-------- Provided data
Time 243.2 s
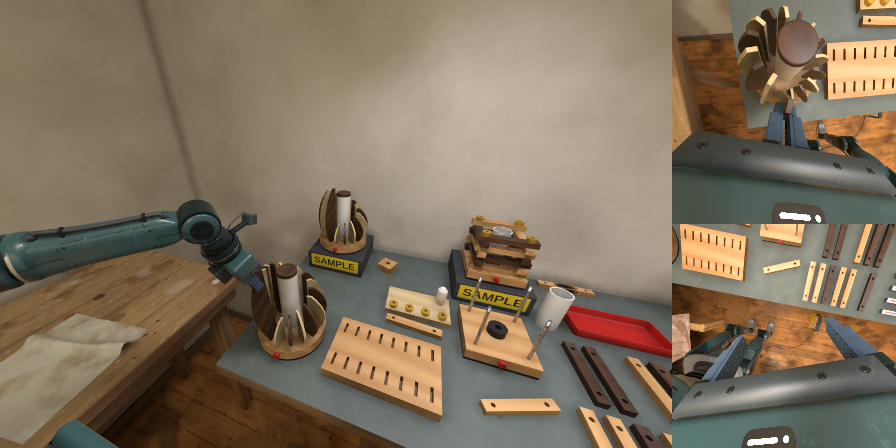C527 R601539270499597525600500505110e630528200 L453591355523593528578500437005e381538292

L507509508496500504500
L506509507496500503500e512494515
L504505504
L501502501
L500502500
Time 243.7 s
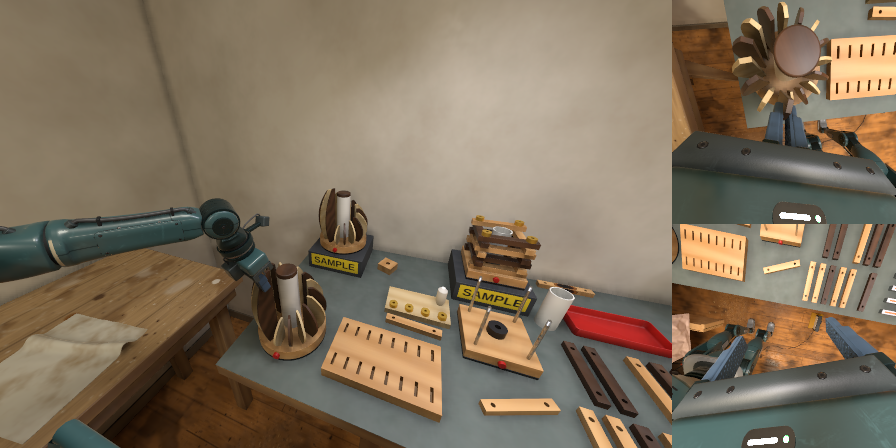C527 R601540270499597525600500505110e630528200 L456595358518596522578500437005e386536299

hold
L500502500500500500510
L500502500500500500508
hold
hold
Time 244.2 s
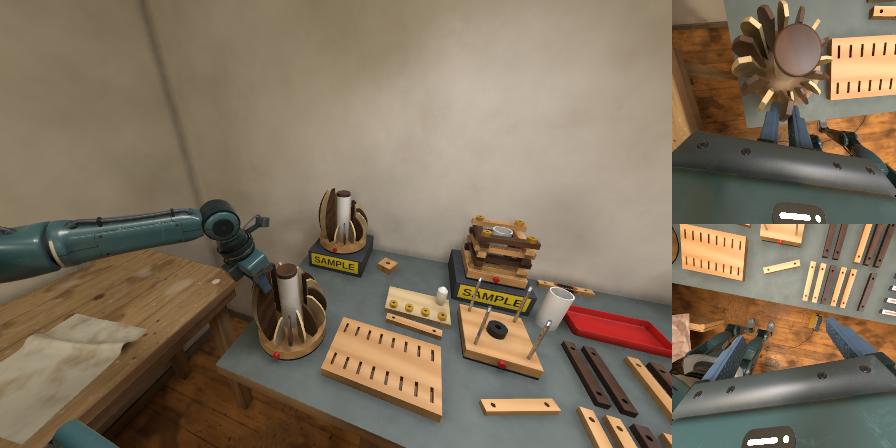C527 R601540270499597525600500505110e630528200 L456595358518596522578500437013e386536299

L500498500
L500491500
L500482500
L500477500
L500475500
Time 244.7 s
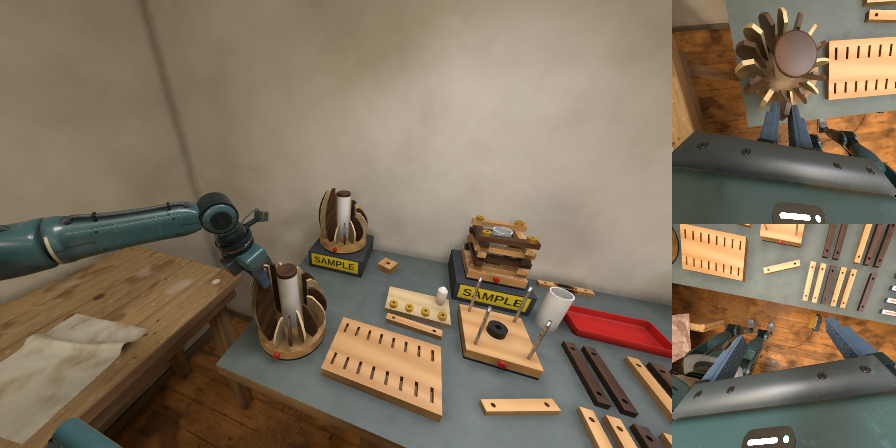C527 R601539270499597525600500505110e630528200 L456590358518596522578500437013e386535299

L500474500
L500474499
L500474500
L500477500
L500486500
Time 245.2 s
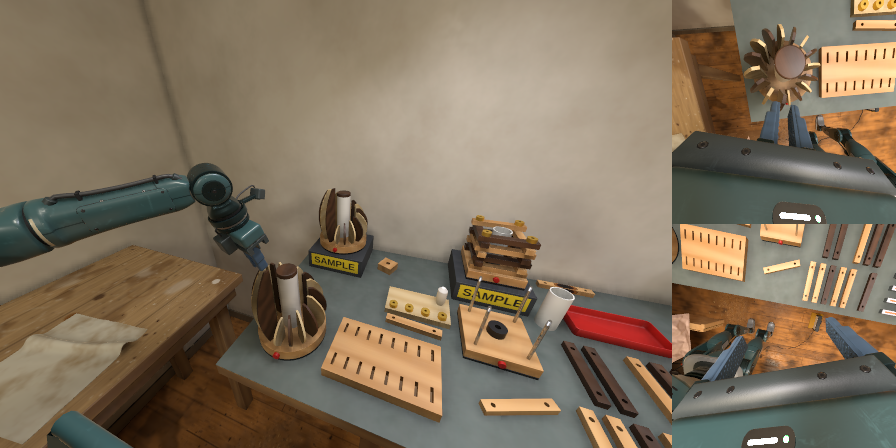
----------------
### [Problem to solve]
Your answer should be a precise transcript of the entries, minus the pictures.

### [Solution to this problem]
Time 243.2 s
C527 R601539270499597525600500505110e630528200 L453591355523593528578500437005e381538292

L507509508496500504500
L506509507496500503500e512494515
L504505504
L501502501
L500502500
Time 243.7 s
C527 R601540270499597525600500505110e630528200 L456595358518596522578500437005e386536299

hold
L500502500500500500510
L500502500500500500508
hold
hold
Time 244.2 s
C527 R601540270499597525600500505110e630528200 L456595358518596522578500437013e386536299

L500498500
L500491500
L500482500
L500477500
L500475500
Time 244.7 s
C527 R601539270499597525600500505110e630528200 L456590358518596522578500437013e386535299

L500474500
L500474499
L500474500
L500477500
L500486500
Time 245.2 s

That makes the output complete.